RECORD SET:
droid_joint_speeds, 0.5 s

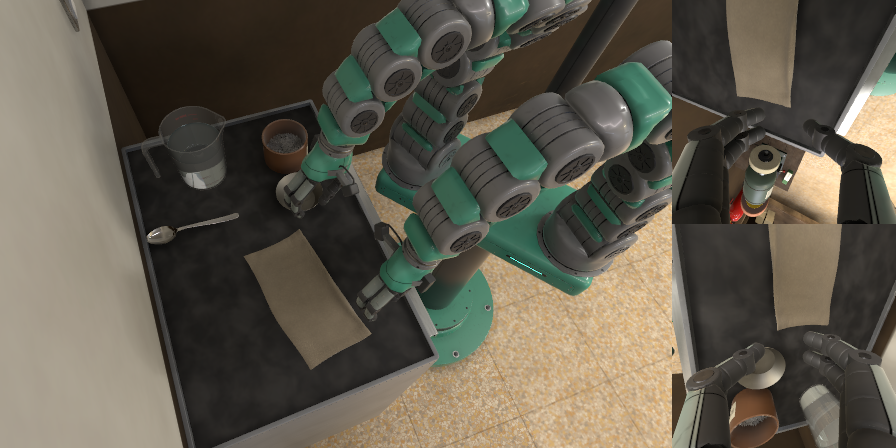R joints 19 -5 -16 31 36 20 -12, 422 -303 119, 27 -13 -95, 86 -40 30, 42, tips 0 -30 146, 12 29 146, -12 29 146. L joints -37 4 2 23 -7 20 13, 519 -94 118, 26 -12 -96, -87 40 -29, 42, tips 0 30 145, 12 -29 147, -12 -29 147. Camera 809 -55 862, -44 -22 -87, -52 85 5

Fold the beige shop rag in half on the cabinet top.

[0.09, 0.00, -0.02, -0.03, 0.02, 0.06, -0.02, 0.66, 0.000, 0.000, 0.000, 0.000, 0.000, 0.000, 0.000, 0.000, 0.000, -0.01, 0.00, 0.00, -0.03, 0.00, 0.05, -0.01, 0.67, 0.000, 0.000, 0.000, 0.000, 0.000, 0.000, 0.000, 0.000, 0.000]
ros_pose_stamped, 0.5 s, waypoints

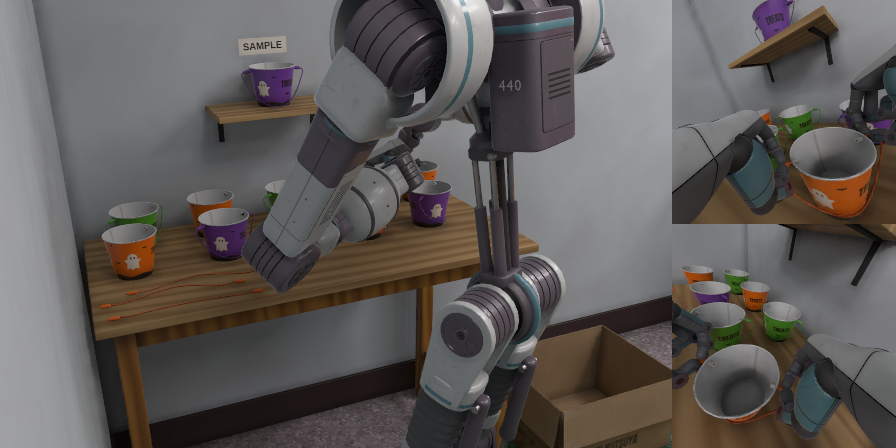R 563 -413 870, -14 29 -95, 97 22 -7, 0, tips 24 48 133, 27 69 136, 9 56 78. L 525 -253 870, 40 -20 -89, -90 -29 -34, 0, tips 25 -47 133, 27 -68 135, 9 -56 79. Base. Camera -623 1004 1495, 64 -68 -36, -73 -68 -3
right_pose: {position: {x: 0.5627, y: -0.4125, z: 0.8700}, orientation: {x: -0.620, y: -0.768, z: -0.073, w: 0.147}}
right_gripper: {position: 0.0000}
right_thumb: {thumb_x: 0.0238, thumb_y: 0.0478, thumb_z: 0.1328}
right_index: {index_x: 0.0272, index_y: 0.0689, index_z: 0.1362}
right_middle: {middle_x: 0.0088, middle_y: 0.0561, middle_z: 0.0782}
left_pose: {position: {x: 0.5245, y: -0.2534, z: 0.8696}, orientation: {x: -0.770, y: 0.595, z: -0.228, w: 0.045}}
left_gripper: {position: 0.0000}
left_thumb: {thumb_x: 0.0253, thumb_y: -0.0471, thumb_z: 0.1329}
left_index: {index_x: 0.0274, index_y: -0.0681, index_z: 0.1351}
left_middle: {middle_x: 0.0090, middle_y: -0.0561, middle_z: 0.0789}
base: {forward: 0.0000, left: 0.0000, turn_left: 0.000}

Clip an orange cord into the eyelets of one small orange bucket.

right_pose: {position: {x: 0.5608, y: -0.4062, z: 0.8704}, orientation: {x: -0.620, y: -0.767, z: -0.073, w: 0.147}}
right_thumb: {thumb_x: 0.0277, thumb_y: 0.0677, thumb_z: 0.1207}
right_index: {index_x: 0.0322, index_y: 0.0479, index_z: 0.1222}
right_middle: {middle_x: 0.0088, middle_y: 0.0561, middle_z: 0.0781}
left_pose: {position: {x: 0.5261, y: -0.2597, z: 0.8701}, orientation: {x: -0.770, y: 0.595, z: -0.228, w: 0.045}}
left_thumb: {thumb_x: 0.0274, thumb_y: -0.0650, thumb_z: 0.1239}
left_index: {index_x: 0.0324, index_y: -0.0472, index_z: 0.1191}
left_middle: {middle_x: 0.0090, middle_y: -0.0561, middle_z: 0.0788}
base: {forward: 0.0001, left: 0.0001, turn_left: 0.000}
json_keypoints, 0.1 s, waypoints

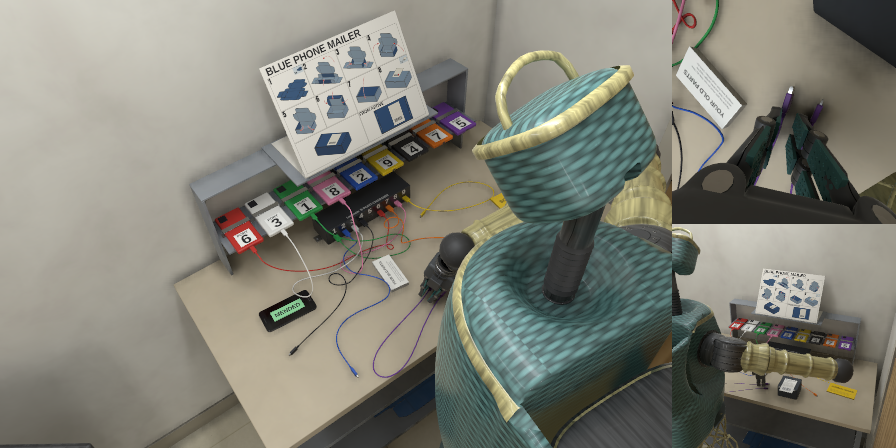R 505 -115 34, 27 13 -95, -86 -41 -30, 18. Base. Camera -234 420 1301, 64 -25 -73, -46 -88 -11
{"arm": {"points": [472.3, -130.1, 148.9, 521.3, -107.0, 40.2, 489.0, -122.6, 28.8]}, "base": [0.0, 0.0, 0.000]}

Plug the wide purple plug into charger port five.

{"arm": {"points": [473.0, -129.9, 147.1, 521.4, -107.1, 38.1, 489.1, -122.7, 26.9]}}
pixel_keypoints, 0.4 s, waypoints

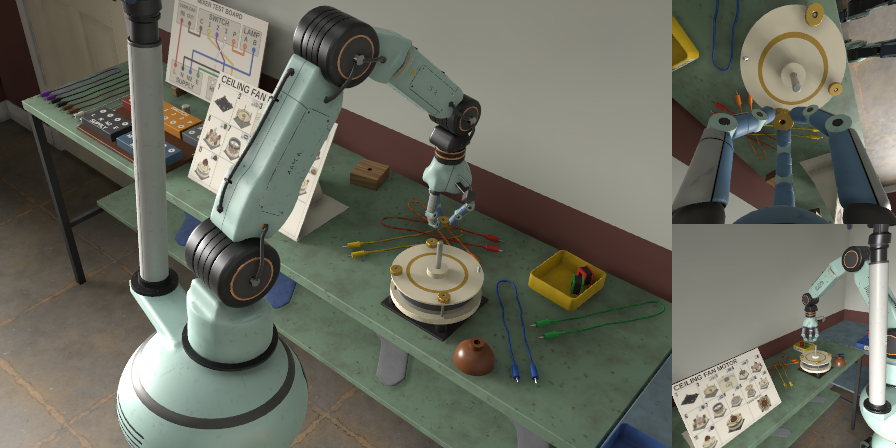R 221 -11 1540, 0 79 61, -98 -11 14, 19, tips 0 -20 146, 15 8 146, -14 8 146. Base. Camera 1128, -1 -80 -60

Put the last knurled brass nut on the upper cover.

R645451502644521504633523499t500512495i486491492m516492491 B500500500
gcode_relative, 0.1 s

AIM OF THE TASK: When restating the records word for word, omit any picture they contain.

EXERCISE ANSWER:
droid_joint_speeds, 0.5 s

R joints 19 -5 -16 31 36 20 -12, 422 -303 119, 27 -13 -95, 86 -40 30, 42, tips 0 -30 146, 12 29 146, -12 29 146. L joints -37 4 2 23 -7 20 13, 519 -94 118, 26 -12 -96, -87 40 -29, 42, tips 0 30 145, 12 -29 147, -12 -29 147. Camera 809 -55 862, -44 -22 -87, -52 85 5

Fold the beige shop rag in half on the cabinet top.

[0.09, 0.00, -0.02, -0.03, 0.02, 0.06, -0.02, 0.66, 0.000, 0.000, 0.000, 0.000, 0.000, 0.000, 0.000, 0.000, 0.000, -0.01, 0.00, 0.00, -0.03, 0.00, 0.05, -0.01, 0.67, 0.000, 0.000, 0.000, 0.000, 0.000, 0.000, 0.000, 0.000, 0.000]
ros_pose_stamped, 0.5 s, waypoints

R 563 -413 870, -14 29 -95, 97 22 -7, 0, tips 24 48 133, 27 69 136, 9 56 78. L 525 -253 870, 40 -20 -89, -90 -29 -34, 0, tips 25 -47 133, 27 -68 135, 9 -56 79. Base. Camera -623 1004 1495, 64 -68 -36, -73 -68 -3
right_pose: {position: {x: 0.5627, y: -0.4125, z: 0.8700}, orientation: {x: -0.620, y: -0.768, z: -0.073, w: 0.147}}
right_gripper: {position: 0.0000}
right_thumb: {thumb_x: 0.0238, thumb_y: 0.0478, thumb_z: 0.1328}
right_index: {index_x: 0.0272, index_y: 0.0689, index_z: 0.1362}
right_middle: {middle_x: 0.0088, middle_y: 0.0561, middle_z: 0.0782}
left_pose: {position: {x: 0.5245, y: -0.2534, z: 0.8696}, orientation: {x: -0.770, y: 0.595, z: -0.228, w: 0.045}}
left_gripper: {position: 0.0000}
left_thumb: {thumb_x: 0.0253, thumb_y: -0.0471, thumb_z: 0.1329}
left_index: {index_x: 0.0274, index_y: -0.0681, index_z: 0.1351}
left_middle: {middle_x: 0.0090, middle_y: -0.0561, middle_z: 0.0789}
base: {forward: 0.0000, left: 0.0000, turn_left: 0.000}

Clip an orange cord into the eyelets of one small orange bucket.

right_pose: {position: {x: 0.5608, y: -0.4062, z: 0.8704}, orientation: {x: -0.620, y: -0.767, z: -0.073, w: 0.147}}
right_thumb: {thumb_x: 0.0277, thumb_y: 0.0677, thumb_z: 0.1207}
right_index: {index_x: 0.0322, index_y: 0.0479, index_z: 0.1222}
right_middle: {middle_x: 0.0088, middle_y: 0.0561, middle_z: 0.0781}
left_pose: {position: {x: 0.5261, y: -0.2597, z: 0.8701}, orientation: {x: -0.770, y: 0.595, z: -0.228, w: 0.045}}
left_thumb: {thumb_x: 0.0274, thumb_y: -0.0650, thumb_z: 0.1239}
left_index: {index_x: 0.0324, index_y: -0.0472, index_z: 0.1191}
left_middle: {middle_x: 0.0090, middle_y: -0.0561, middle_z: 0.0788}
base: {forward: 0.0001, left: 0.0001, turn_left: 0.000}
json_keypoints, 0.1 s, waypoints

R 505 -115 34, 27 13 -95, -86 -41 -30, 18. Base. Camera -234 420 1301, 64 -25 -73, -46 -88 -11
{"arm": {"points": [472.3, -130.1, 148.9, 521.3, -107.0, 40.2, 489.0, -122.6, 28.8]}, "base": [0.0, 0.0, 0.000]}

Plug the wide purple plug into charger port five.

{"arm": {"points": [473.0, -129.9, 147.1, 521.4, -107.1, 38.1, 489.1, -122.7, 26.9]}}
pixel_keypoints, 0.4 s, waypoints

R 221 -11 1540, 0 79 61, -98 -11 14, 19, tips 0 -20 146, 15 8 146, -14 8 146. Base. Camera 1128, -1 -80 -60

Put the last knurled brass nut on the upper cover.

R645451502644521504633523499t500512495i486491492m516492491 B500500500
gcode_relative, 0.1 s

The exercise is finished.